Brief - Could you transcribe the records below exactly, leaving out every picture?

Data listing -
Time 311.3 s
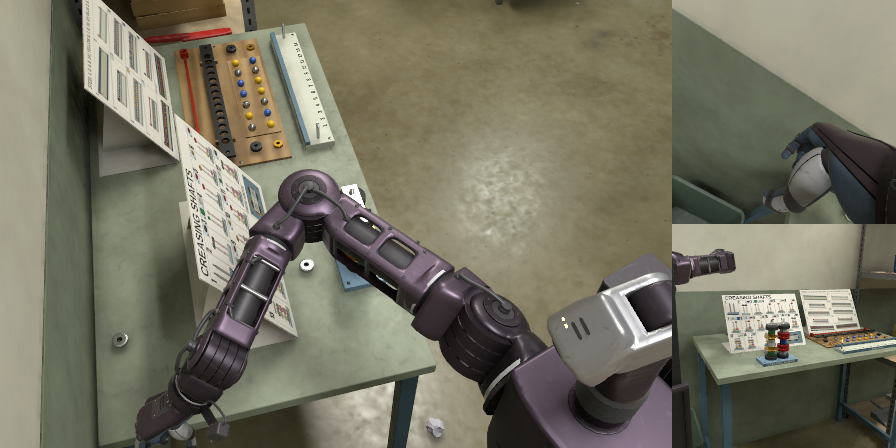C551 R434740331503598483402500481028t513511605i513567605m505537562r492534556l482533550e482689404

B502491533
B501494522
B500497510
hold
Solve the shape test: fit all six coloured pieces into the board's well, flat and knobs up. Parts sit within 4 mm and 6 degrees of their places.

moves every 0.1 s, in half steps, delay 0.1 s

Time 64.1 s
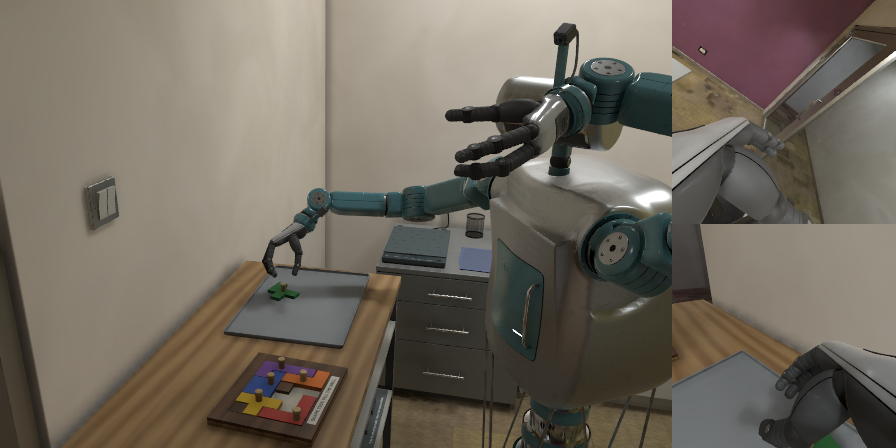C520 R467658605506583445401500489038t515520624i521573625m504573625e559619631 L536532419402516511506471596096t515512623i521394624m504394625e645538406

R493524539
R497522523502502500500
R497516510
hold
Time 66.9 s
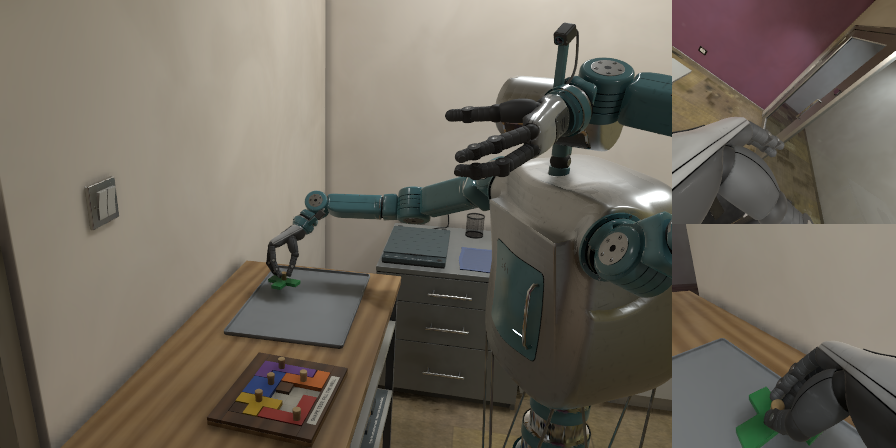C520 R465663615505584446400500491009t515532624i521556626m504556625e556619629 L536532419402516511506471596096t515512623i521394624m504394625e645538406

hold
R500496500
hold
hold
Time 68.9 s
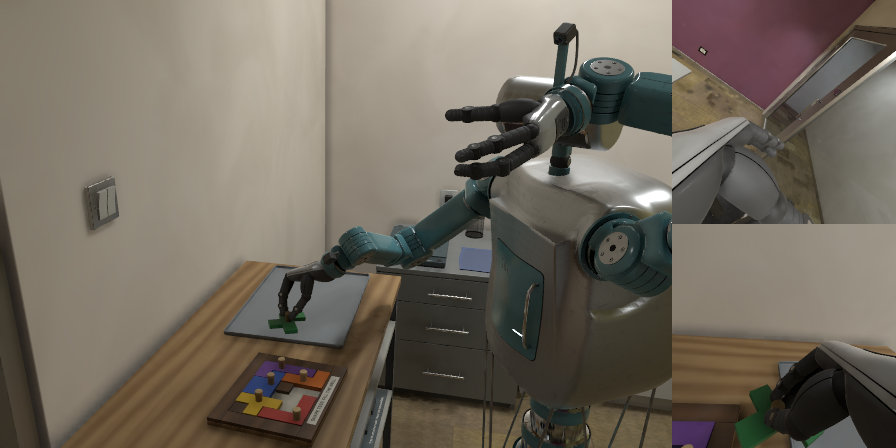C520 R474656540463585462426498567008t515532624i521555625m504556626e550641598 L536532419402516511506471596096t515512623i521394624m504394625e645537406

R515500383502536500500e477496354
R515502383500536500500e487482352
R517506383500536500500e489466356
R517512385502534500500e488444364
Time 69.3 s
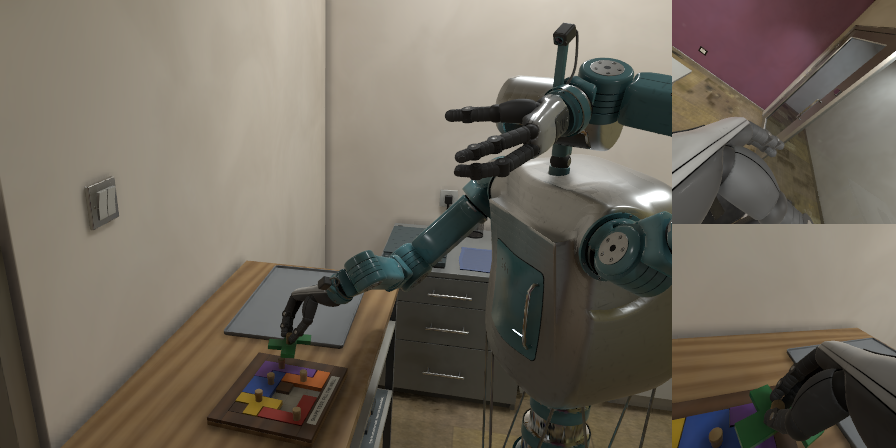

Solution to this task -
Time 311.3 s
C551 R434740331503598483402500481028t513511605i513567605m505537562r492534556l482533550e482689404

B502491533
B501494522
B500497510
hold
Solve the shape test: fit all six coloured pieces into the board's well, flat and knobs up. Parts sit within 4 mm and 6 degrees of their places.

moves every 0.1 s, in half steps, delay 0.1 s

Time 64.1 s
C520 R467658605506583445401500489038t515520624i521573625m504573625e559619631 L536532419402516511506471596096t515512623i521394624m504394625e645538406

R493524539
R497522523502502500500
R497516510
hold
Time 66.9 s
C520 R465663615505584446400500491009t515532624i521556626m504556625e556619629 L536532419402516511506471596096t515512623i521394624m504394625e645538406

hold
R500496500
hold
hold
Time 68.9 s
C520 R474656540463585462426498567008t515532624i521555625m504556626e550641598 L536532419402516511506471596096t515512623i521394624m504394625e645537406

R515500383502536500500e477496354
R515502383500536500500e487482352
R517506383500536500500e489466356
R517512385502534500500e488444364
Time 69.3 s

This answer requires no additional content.